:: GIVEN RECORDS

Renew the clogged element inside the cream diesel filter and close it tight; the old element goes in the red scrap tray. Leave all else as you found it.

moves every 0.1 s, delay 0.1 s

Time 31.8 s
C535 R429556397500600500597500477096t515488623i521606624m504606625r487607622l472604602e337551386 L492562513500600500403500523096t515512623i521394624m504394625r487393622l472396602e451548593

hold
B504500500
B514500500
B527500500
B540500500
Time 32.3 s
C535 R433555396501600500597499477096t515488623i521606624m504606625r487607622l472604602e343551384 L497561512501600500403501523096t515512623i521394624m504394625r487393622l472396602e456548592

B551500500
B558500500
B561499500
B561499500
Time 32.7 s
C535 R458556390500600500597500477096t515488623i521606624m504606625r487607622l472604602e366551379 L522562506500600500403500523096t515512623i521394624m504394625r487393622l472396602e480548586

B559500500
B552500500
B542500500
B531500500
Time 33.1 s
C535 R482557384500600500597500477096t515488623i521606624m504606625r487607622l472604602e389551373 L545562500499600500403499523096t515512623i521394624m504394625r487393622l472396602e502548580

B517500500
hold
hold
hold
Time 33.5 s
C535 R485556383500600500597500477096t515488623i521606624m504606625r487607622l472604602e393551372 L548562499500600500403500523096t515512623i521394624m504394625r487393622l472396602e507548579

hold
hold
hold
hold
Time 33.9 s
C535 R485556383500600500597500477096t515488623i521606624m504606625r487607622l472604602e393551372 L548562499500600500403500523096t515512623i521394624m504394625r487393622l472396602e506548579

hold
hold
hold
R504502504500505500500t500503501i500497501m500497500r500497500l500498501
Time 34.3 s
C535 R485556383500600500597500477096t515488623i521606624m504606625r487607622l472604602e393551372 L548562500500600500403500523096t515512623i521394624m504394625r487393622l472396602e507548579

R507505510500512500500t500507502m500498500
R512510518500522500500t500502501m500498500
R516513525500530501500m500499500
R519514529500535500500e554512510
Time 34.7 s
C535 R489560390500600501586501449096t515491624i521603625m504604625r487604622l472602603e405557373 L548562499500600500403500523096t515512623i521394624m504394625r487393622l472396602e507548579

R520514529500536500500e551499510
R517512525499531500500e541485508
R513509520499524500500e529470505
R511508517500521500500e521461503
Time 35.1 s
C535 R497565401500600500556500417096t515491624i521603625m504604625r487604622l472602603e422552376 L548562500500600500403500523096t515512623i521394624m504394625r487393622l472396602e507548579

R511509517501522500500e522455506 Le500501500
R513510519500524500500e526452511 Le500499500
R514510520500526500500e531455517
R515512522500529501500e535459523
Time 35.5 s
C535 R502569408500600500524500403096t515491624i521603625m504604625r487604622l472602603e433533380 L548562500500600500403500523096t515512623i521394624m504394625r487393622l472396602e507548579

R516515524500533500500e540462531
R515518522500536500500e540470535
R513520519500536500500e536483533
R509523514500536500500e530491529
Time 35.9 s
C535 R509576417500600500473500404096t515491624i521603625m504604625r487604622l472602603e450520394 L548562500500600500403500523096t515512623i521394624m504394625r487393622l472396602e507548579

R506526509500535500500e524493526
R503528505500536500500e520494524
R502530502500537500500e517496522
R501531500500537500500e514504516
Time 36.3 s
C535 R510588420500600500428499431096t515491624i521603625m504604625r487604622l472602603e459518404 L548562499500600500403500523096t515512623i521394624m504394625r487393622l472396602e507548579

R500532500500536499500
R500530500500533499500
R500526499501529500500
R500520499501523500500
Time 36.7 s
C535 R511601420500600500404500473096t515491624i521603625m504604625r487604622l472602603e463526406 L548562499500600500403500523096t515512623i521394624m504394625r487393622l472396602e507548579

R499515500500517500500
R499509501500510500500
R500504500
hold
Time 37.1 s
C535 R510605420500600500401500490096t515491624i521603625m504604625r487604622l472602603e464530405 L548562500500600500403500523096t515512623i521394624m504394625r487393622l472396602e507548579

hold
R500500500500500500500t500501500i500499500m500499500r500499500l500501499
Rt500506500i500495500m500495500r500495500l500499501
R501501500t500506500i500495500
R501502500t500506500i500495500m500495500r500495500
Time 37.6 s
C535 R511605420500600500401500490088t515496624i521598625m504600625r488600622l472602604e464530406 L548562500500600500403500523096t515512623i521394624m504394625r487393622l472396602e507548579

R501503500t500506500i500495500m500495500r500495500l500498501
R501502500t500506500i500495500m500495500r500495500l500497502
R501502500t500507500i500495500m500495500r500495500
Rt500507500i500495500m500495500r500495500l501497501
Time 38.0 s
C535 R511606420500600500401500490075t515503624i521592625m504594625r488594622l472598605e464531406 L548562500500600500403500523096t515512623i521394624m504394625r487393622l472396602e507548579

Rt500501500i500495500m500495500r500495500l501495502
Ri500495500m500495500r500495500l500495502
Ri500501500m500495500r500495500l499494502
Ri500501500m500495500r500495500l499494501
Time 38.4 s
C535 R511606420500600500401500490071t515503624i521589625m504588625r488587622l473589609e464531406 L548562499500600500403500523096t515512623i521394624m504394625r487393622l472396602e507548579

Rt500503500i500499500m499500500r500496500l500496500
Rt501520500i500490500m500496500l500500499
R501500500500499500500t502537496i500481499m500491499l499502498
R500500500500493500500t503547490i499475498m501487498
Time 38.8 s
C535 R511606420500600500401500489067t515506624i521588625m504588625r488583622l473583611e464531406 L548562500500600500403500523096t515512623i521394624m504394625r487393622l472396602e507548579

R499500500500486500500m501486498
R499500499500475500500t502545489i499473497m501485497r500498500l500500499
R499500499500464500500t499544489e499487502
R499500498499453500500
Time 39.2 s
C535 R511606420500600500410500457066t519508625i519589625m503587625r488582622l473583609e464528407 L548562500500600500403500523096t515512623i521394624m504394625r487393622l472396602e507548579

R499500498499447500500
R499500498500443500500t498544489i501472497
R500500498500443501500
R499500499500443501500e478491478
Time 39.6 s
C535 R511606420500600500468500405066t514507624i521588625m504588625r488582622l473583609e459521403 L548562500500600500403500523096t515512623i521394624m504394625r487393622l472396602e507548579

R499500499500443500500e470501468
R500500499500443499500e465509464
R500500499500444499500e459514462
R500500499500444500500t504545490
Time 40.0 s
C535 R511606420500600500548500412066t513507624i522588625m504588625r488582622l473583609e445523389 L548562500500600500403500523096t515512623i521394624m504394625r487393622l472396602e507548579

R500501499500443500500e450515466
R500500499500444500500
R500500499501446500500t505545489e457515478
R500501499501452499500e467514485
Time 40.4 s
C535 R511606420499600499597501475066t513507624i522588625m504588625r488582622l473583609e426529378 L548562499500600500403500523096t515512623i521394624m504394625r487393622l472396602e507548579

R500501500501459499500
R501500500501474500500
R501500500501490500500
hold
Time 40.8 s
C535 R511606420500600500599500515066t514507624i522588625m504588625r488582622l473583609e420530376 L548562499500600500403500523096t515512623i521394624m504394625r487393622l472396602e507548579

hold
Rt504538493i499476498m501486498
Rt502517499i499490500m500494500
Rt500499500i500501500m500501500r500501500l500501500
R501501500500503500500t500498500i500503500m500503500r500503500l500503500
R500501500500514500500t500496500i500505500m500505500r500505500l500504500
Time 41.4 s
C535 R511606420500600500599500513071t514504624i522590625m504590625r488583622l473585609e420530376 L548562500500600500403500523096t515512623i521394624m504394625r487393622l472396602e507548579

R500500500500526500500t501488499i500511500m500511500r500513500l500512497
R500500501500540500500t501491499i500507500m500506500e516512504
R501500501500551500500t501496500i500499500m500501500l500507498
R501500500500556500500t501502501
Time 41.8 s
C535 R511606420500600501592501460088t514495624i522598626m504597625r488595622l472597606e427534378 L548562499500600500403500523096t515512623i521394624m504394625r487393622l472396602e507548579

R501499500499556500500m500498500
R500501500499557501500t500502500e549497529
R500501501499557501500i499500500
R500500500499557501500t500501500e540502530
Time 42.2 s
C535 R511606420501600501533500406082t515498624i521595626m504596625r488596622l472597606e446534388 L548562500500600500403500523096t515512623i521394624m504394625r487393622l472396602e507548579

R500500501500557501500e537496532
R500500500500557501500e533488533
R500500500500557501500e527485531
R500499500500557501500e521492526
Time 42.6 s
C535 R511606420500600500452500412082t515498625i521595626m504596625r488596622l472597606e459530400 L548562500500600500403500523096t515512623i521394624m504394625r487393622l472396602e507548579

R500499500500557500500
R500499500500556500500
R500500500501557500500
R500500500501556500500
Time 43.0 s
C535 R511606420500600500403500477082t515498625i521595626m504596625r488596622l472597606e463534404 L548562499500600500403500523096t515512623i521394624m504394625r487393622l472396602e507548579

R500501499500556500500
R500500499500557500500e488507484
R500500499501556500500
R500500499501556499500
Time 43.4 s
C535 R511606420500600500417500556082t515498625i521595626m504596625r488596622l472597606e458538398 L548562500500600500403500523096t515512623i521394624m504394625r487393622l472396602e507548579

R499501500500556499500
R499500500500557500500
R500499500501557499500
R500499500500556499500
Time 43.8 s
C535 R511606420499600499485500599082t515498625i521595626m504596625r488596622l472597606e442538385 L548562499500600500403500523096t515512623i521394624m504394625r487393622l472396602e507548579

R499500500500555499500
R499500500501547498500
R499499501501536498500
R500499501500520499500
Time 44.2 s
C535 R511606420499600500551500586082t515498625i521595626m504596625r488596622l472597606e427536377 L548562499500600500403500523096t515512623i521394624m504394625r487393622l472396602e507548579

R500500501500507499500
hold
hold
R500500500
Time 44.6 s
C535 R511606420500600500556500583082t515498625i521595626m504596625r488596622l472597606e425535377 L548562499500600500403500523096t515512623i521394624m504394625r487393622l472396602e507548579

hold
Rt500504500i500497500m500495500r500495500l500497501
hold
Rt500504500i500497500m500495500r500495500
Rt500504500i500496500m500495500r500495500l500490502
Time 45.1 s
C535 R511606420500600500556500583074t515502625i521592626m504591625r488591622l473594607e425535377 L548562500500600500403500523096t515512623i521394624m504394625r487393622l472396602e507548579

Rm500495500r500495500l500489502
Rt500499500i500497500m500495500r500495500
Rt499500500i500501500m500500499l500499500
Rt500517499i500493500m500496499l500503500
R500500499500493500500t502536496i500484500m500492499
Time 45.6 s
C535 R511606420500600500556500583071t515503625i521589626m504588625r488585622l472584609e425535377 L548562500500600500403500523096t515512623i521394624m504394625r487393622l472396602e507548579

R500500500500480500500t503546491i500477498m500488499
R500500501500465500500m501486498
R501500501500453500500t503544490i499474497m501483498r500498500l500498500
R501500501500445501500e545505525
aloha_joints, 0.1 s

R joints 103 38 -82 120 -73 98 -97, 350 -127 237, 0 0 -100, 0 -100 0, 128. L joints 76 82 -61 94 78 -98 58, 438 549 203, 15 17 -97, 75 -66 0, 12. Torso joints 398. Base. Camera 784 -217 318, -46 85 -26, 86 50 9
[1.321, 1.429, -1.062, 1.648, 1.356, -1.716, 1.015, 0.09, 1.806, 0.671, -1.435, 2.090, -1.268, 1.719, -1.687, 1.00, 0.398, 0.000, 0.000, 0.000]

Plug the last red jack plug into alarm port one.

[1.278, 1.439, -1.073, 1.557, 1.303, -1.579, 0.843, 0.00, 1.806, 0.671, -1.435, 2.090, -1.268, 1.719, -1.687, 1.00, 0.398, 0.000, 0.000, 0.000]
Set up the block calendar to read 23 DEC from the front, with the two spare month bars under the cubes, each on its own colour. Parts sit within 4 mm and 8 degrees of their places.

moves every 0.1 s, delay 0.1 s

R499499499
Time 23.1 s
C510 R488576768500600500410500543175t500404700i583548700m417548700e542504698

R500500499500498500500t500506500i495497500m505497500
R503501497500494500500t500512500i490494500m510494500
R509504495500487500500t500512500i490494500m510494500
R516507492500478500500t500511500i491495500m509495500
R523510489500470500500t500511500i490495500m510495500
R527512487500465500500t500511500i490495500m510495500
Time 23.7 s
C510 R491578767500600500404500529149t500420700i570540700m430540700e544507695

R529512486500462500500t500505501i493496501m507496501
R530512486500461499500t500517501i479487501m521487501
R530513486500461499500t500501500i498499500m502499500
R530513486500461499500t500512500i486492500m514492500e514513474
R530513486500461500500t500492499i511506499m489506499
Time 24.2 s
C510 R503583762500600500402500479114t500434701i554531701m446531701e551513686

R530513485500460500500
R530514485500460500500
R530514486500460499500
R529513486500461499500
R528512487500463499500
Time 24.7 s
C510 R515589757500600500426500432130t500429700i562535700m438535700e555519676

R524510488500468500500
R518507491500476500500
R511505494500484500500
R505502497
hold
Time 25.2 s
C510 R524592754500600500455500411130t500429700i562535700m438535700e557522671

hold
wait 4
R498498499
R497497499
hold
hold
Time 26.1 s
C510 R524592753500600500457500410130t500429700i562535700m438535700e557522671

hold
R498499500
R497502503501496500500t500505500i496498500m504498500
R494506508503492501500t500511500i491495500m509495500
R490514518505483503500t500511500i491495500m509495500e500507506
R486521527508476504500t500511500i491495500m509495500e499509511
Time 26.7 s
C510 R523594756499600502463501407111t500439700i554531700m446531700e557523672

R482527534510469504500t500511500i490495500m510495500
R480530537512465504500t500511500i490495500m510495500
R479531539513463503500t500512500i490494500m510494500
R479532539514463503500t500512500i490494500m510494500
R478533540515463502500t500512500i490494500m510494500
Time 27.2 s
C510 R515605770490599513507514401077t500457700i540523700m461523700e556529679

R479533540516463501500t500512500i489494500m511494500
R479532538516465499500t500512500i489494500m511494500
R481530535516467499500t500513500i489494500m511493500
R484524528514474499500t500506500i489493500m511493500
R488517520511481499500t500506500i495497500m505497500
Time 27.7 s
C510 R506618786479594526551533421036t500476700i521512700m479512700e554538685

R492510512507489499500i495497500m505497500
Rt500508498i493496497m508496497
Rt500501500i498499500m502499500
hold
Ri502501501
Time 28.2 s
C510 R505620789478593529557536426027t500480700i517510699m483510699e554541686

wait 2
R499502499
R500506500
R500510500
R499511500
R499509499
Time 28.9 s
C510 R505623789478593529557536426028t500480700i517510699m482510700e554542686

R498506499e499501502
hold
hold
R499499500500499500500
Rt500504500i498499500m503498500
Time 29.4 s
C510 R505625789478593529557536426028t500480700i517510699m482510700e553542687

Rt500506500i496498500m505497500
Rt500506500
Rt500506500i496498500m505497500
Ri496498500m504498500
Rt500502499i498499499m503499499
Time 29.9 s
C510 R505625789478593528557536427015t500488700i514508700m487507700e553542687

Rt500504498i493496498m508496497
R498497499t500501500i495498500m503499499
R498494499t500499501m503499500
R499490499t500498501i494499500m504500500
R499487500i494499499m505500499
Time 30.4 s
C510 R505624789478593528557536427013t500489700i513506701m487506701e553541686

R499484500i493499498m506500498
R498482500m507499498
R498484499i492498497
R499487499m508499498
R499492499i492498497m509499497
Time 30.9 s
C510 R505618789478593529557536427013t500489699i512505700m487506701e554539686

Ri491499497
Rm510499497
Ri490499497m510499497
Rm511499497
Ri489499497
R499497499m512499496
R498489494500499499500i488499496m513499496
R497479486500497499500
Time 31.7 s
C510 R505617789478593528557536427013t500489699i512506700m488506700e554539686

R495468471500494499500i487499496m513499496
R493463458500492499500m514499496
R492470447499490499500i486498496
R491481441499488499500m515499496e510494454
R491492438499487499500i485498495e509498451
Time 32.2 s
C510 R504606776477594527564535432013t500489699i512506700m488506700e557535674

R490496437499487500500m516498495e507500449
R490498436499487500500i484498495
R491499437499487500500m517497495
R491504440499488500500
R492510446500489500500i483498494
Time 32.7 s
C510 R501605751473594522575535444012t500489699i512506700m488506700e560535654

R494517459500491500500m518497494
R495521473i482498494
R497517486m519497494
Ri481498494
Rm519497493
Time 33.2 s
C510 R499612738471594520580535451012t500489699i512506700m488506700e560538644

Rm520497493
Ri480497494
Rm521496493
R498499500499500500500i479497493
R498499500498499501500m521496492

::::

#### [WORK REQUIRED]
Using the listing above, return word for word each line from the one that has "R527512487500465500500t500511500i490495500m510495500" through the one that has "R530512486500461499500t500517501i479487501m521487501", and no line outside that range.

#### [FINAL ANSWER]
R527512487500465500500t500511500i490495500m510495500
Time 23.7 s
C510 R491578767500600500404500529149t500420700i570540700m430540700e544507695

R529512486500462500500t500505501i493496501m507496501
R530512486500461499500t500517501i479487501m521487501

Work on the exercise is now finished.